This implementation study assessed provider and patient acceptability of rectal self-collection and feasibility of offering self-collection during a medical visit. We found that incorporating self-collection for rectal chlamydia and gonorrhea screening among MSM and transgender women was effective, efficient, highly acceptable, and preferred by patients and clinicians. Our findings are in line with other studies indicating that patients prefer self-collection [17,18] and provide additional insight into how to integrate self-collection into routine primary care at a large FQHC serving the general population. Self-collection in FQHCs, which care for patients in the healthcare safety-net, many of whom are racial and ethnic minorities who are disproportionately affected by STIs relative to non-Hispanic white patients, [1] is a potential strategy to overcome access barriers.
Neglecting extra-genital testing in MSM and transgender women leads to missed diagnoses and can contribute to persistent disparities in STIs among sexual and gender minorities. Rectal mucosa is vulnerable to STIs and symptomatic or asymptomatic extra-genital chlamydia and gonorrhea infections are associated with increased risk of HIV transmission among MSM. [7,13,21] Identifying rectal infections, especially those without symptoms, provides an opportunity to discuss HIV risk and offer prevention strategies, such as HIV pre-exposure prophylaxis (PrEP). Since MSM and transgender women, especially those of color, may not have access to LGBT-focused health centers and are the most vulnerable to acquiring HIV, offering rectal self-collection in FQHCs may be the first critical step to STI and HIV prevention. [1,13]
The Centers for Disease Control and Prevention’s Recommendations for Providing Quality Sexually Transmitted Disease Clinical Services (2020) note that STIs are increasingly treated in primary care [22] and recommend that basic STI services should be made available in these settings. However, primary care community health centers, including FQHCs, have only recently (January 2018) been required to collect SOGI data [23], and often do not conduct risk-based sexual health screening. [24] Though our pilot study demonstrates the feasibility of offering rectal STI screening during a primary care visit, further studies are needed to determine how primary care clinics can increase their capacity to offer comprehensive STI clinical services including sexual risk assessment, risk reduction counseling, and partner-services, which are commonly available in specialty STI clinics. [25]
Nevertheless, continued emphasis on SOGI data collection in primary care health centers is critical. SOGI information must be recorded in the electronic health record in a systematic manner that allows for effective patient-level use by clinical teams and organization-level use for population health. The majority of our sample (n=1191, 88.6%) had SOGI data on file. We found that 7.3% (n=87) of these patients self-identified as MSM or transgender female, which exceeds the estimated percentage of U.S. adults who self-report any sexual and gender minority identity (4.5%). [26] This illustrates the crucial role that FQHCs can play in tackling the STI burden that many members of sexual and gender minority populations carry, and which fuels the STI epidemic.

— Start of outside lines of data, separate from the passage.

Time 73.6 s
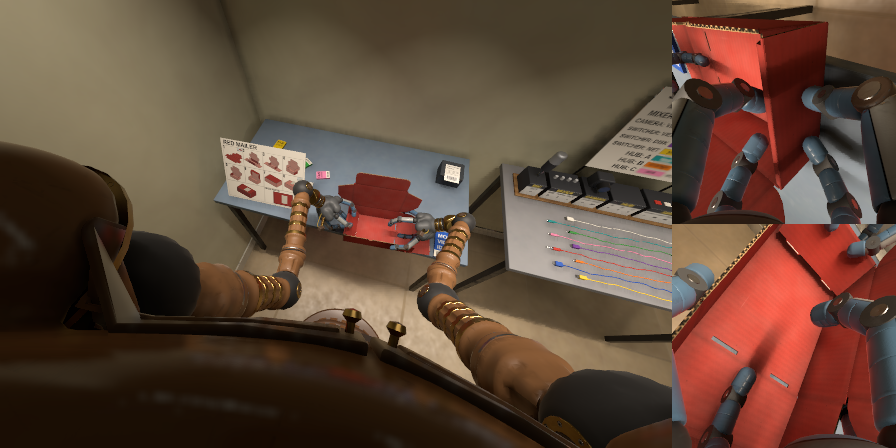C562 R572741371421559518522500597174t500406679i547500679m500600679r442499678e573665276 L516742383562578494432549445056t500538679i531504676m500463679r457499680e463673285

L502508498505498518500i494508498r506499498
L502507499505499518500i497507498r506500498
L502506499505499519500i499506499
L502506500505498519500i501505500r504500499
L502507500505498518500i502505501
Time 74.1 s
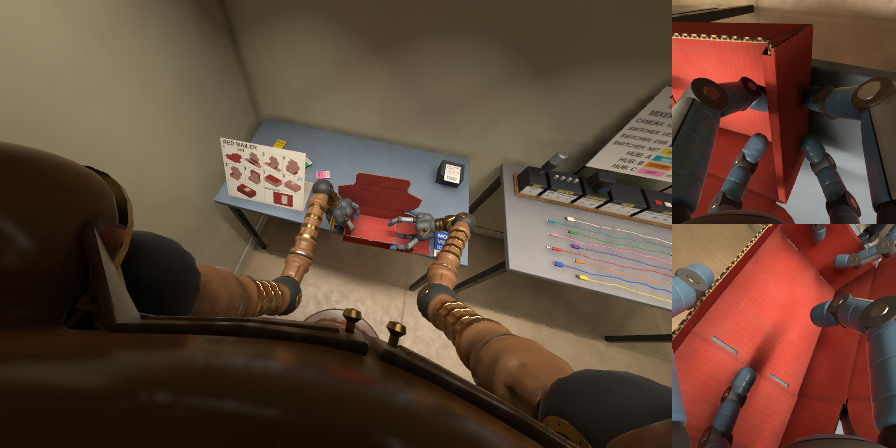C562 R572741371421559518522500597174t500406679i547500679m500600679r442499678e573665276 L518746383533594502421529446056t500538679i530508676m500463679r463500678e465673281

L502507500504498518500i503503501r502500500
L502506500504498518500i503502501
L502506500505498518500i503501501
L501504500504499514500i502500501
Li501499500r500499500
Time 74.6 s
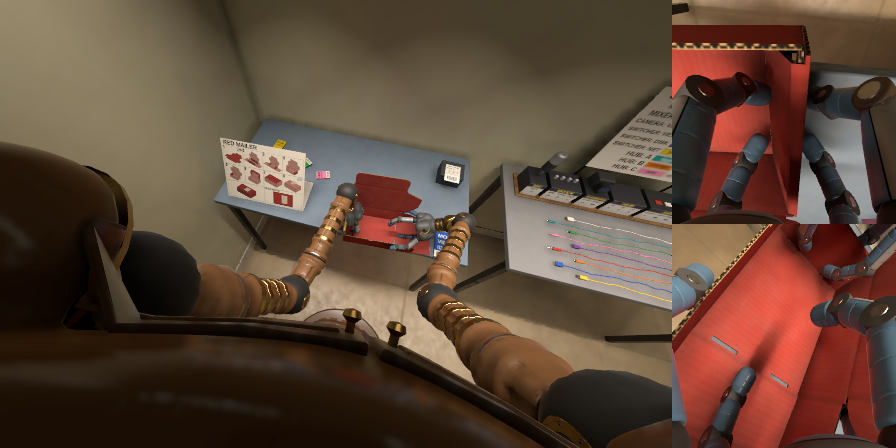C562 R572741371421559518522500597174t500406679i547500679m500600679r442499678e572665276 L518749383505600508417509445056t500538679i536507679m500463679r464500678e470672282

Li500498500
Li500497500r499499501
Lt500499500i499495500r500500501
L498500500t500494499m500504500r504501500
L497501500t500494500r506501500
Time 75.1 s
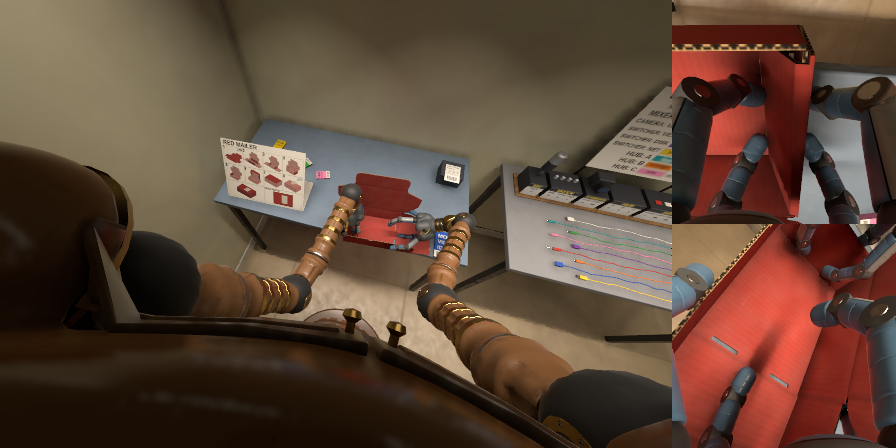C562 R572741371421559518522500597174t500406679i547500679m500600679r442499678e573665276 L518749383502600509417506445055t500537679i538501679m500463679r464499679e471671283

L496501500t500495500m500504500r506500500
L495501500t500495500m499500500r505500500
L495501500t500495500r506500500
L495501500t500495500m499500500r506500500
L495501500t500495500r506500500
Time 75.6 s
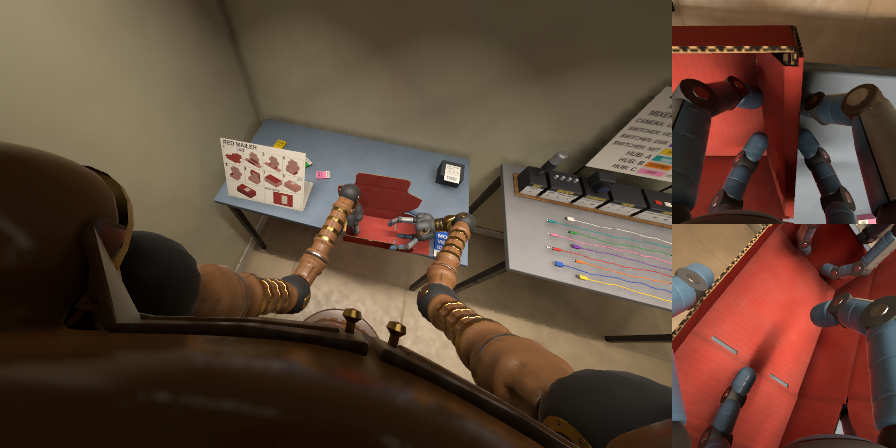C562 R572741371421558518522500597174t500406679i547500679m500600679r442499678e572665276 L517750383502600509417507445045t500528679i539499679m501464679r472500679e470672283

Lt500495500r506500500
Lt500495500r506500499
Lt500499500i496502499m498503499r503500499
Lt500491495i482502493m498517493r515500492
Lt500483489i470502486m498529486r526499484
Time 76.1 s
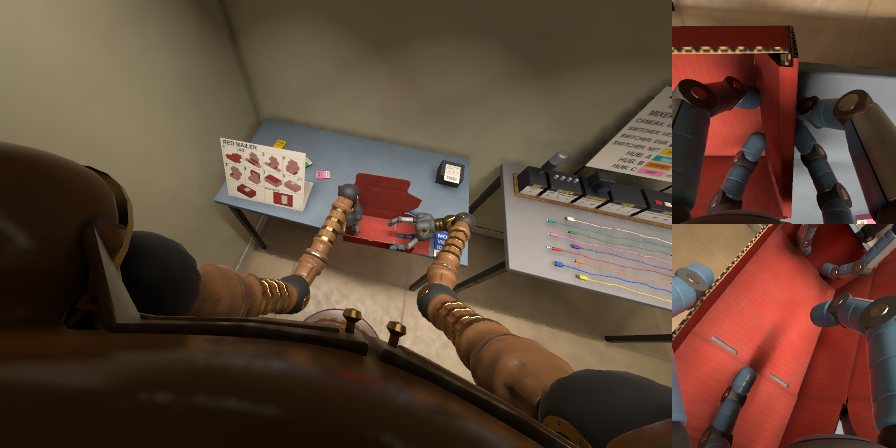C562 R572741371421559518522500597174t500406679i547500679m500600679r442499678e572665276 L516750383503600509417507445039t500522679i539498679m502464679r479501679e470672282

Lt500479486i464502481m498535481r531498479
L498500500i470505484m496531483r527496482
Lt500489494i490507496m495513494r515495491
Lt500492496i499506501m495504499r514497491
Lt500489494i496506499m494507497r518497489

Clinical dashboards using SOGI data can thus identify patients with potential risks for STIs and consequently trigger any member of the clinical team to offer rectal self-collection, standardize and normalize STI screening, and provide opportunities to offer PrEP and maximize HIV prevention efforts. As this study demonstrated, MAs were able to facilitate patient rectal self-collection. Since nurses and MAs are already able to collect pharyngeal and urine specimens, rectal self-collection can shift the burden of STI testing from PCPs to clinical support staff by extending capability for MAs to assist with screening and for nurses to conduct comprehensive assessment and screening under standing orders from a PCP.
Limitations of our findings include a small sample size concentrated in a primary care FQHC which may affect generalizability and lack of a clinician-collection comparison group. Future studies should draw conclusions about the amount of time saved through specimen self-collection and whether it presents significant additional workload for non-PCP members of the primary care team. The FQHC where this study was conducted began routinely collecting SOGI in 2016, which helped provide PCPs with the information necessary to identify potential at-risk individuals and to offer appropriate extra-genital STI screening. We did not capture specific data on the number of individuals with a missed opportunity for screening. Future studies should assess extra-genital screening rates before and after introduction of SOGI collection and determine whether systematic use of SOGI data from the electronic health record could improve rates. Our pilot study was conducted in a U.S. state and at a medical practice that provided above-average acceptance, support, and affirmation of sexual and gender minority people, which may limit generalizability of these findings to other settings where patients may feel less accepted and potentially uncomfortable disclosing sexual behaviors with their primary care team.